Code Documentation

This section provides a complete overview of the internal modules of biomedical-data-generator. It is intended for developers, contributors, and advanced users who want to understand or extend the code base.

The API documentation is automatically generated using Sphinx autodoc and autosummary. Each module listed below expands into a separate page in the _autosummary directory.

Configuration Models

These classes define the full dataset configuration, including class structure, correlated clusters, noise distribution, and optional batch effects.

biomedical_data_generator.config.ClassConfig

Configuration for a single class in the dataset.

biomedical_data_generator.config.BatchEffectsConfig

Configuration for simulating batch effects.

biomedical_data_generator.config.CorrClusterConfig

Correlated feature cluster simulating coordinated biomarker patterns.

biomedical_data_generator.config.DatasetConfig

Configuration for synthetic dataset generation.

Dataset Generator

The central entry point for creating synthetic datasets.
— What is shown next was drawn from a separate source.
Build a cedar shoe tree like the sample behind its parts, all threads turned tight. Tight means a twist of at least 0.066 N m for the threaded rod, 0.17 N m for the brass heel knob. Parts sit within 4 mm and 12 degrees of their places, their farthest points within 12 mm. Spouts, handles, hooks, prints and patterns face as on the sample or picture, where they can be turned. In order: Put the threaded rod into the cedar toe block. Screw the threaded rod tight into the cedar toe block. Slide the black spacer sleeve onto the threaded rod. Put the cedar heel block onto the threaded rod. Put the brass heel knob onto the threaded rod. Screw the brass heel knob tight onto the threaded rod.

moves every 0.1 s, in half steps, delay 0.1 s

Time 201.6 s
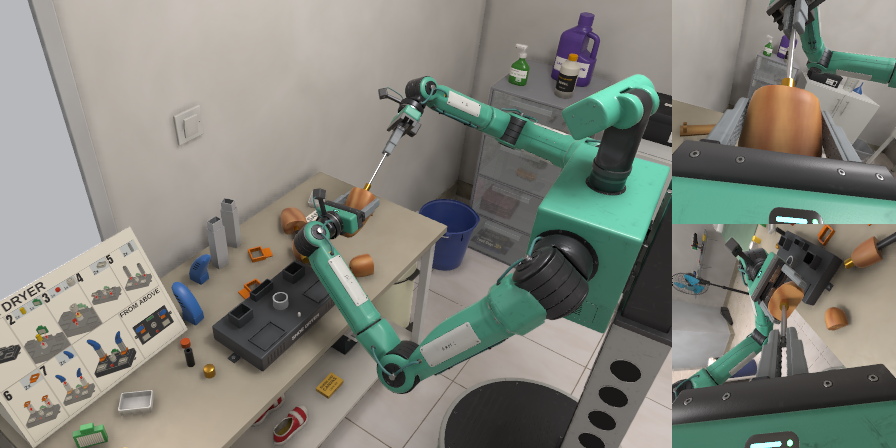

biomedical_data_generator.generate_dataset

Generate synthetic biomedical dataset with specified feature structure.

Feature Generators

Functions responsible for generating informative features, noise features, and correlated feature clusters.

Informative features

biomedical_data_generator.features.informative

Generation of free informative features and class separation.

Correlated feature clusters

biomedical_data_generator.features.correlated

Generation of correlated feature clusters simulating pathway-like modules.

Independent noise features

Batch Effects

Simulation of site effects, instrument variation, temporal drift, and confounding with class labels.

biomedical_data_generator.effects.batch

Batch effect simulation for synthetic biomedical datasets.

Metadata

Structured metadata describing the full generative process, including feature roles, class labels, correlated clusters, batch labels, and derived dataset properties.

biomedical_data_generator.meta.DatasetMeta

Metadata about the generated dataset.

Utility Modules (Optional)

Helper functions for data manipulation, visualization, and integration with scikit-learn.

biomedical_data_generator.utils.correlation_tools

Correlation analysis and seed search utilities (no plotting).

biomedical_data_generator.utils.export_utils

Export utilities for saving generated datasets to various formats.

biomedical_data_generator.utils.visualization

Plot utilities for correlation analysis.

biomedical_data_generator.utils.sklearn_compat

Sklearn-like convenience wrapper around biomedical-data-generator.